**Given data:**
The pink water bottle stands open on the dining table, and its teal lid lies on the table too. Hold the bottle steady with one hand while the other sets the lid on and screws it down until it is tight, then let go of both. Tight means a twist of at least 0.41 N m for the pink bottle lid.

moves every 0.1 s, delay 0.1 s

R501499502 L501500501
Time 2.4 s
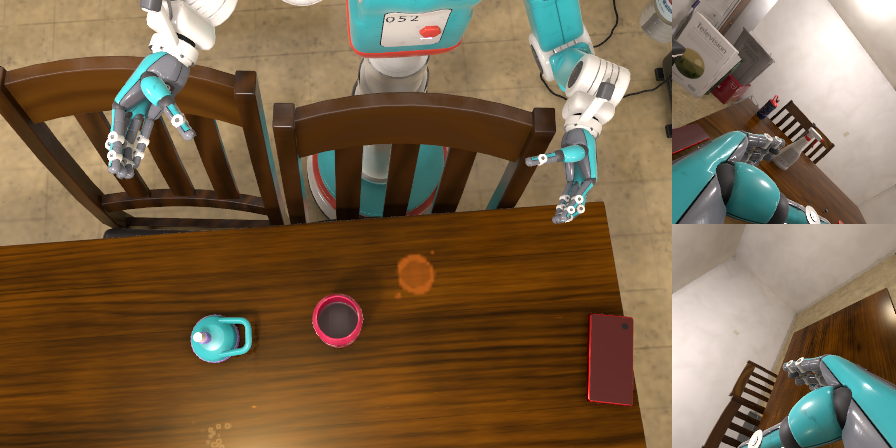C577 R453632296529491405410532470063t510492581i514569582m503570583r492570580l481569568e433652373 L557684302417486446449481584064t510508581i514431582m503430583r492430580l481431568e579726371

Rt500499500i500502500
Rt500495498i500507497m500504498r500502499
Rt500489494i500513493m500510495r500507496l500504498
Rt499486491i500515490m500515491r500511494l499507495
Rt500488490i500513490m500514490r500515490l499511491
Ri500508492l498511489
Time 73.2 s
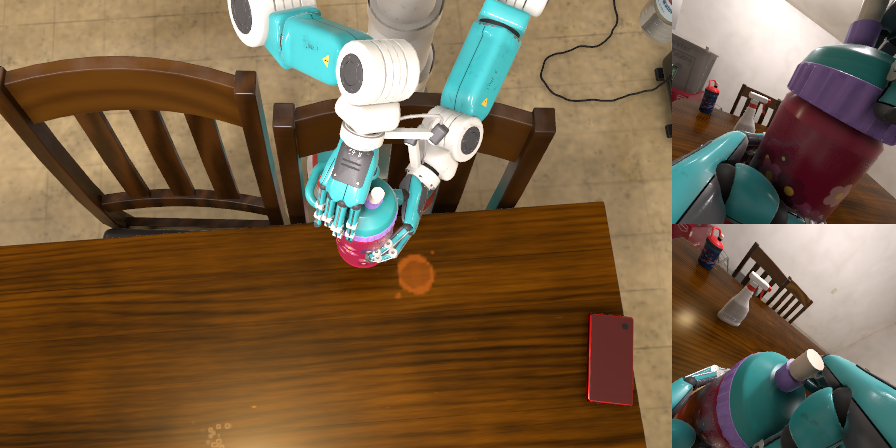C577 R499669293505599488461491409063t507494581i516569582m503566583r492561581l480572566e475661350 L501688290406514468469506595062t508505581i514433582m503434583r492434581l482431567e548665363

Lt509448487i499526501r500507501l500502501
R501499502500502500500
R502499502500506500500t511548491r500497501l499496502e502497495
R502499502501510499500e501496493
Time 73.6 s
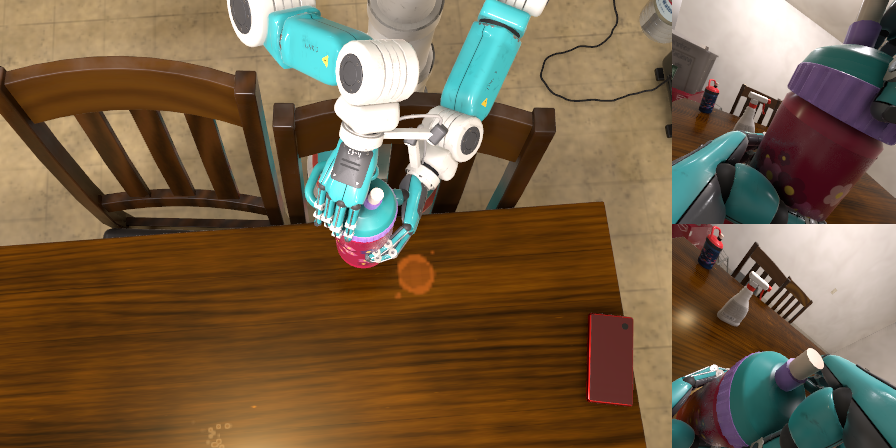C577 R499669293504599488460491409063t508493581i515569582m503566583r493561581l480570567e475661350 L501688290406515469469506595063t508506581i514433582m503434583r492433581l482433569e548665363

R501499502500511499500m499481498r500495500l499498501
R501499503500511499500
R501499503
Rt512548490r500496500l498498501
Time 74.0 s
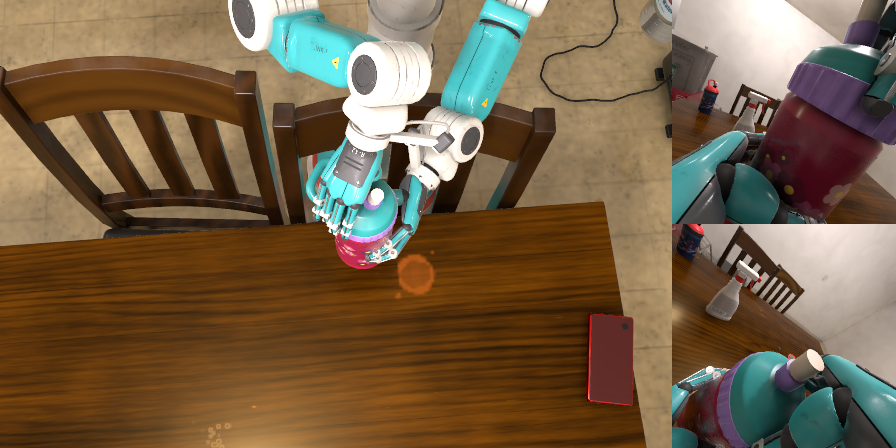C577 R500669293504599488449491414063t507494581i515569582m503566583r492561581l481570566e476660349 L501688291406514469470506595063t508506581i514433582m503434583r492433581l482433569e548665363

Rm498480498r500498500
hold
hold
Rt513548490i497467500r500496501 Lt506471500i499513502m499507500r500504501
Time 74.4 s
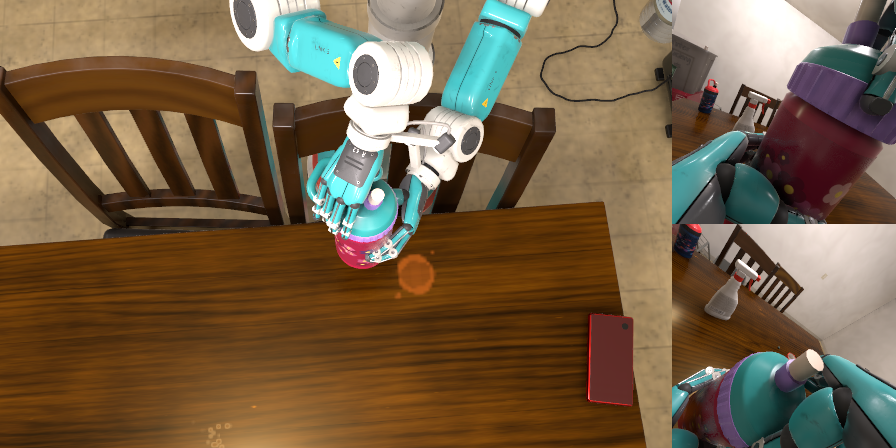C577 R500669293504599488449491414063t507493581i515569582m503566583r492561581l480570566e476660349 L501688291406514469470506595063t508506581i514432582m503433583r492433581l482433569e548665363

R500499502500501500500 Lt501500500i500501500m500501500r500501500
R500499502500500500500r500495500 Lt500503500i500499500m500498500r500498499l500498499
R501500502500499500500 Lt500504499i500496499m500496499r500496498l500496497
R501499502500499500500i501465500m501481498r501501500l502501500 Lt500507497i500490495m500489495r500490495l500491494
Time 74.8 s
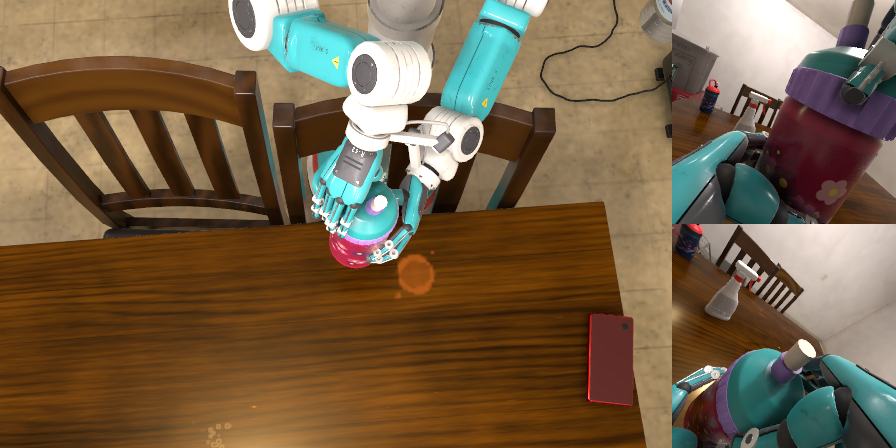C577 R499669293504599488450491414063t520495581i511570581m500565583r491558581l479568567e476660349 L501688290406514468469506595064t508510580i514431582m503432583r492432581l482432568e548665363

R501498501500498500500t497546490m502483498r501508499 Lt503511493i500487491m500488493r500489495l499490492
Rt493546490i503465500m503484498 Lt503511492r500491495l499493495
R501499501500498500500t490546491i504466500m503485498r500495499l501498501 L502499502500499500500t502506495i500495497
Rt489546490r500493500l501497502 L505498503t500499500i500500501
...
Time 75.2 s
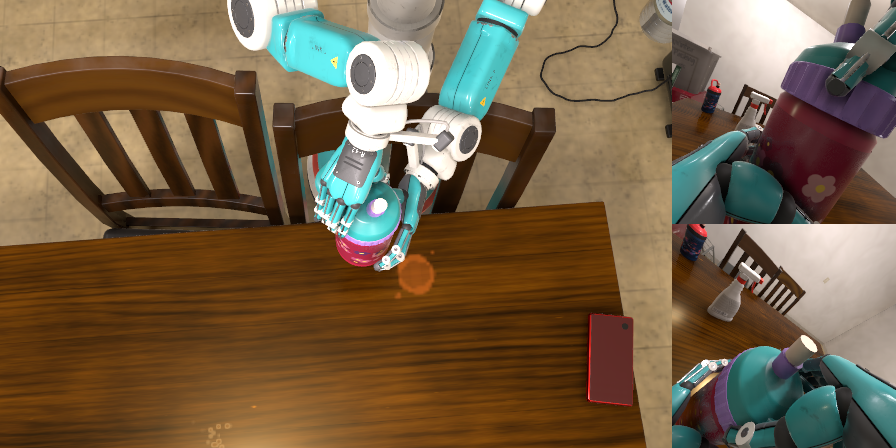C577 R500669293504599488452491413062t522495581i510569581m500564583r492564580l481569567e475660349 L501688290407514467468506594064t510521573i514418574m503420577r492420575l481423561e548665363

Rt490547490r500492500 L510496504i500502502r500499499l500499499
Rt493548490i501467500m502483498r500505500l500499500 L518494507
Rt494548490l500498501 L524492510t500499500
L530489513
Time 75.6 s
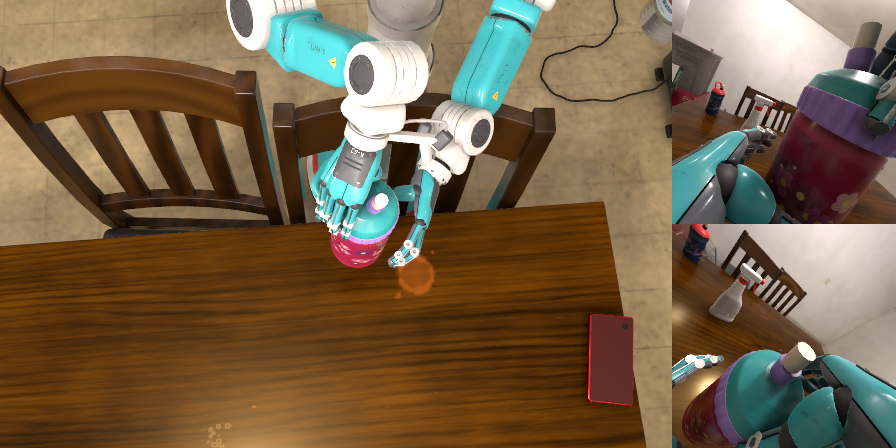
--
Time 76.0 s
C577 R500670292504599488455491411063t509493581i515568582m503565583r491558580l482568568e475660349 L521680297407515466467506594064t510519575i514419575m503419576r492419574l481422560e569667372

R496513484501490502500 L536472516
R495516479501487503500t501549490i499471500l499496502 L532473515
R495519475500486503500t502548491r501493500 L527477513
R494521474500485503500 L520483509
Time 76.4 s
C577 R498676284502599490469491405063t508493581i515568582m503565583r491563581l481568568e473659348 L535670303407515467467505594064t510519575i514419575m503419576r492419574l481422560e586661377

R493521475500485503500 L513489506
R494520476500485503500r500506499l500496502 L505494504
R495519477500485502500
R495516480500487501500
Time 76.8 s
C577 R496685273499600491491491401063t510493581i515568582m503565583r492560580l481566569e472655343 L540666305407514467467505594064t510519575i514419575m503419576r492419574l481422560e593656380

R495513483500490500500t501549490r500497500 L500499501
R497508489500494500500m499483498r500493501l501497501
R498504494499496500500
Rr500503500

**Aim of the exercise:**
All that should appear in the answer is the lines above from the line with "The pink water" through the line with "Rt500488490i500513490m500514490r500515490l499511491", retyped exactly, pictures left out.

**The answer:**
The pink water bottle stands open on the dining table, and its teal lid lies on the table too. Hold the bottle steady with one hand while the other sets the lid on and screws it down until it is tight, then let go of both. Tight means a twist of at least 0.41 N m for the pink bottle lid.

moves every 0.1 s, delay 0.1 s

R501499502 L501500501
Time 2.4 s
C577 R453632296529491405410532470063t510492581i514569582m503570583r492570580l481569568e433652373 L557684302417486446449481584064t510508581i514431582m503430583r492430580l481431568e579726371

Rt500499500i500502500
Rt500495498i500507497m500504498r500502499
Rt500489494i500513493m500510495r500507496l500504498
Rt499486491i500515490m500515491r500511494l499507495
Rt500488490i500513490m500514490r500515490l499511491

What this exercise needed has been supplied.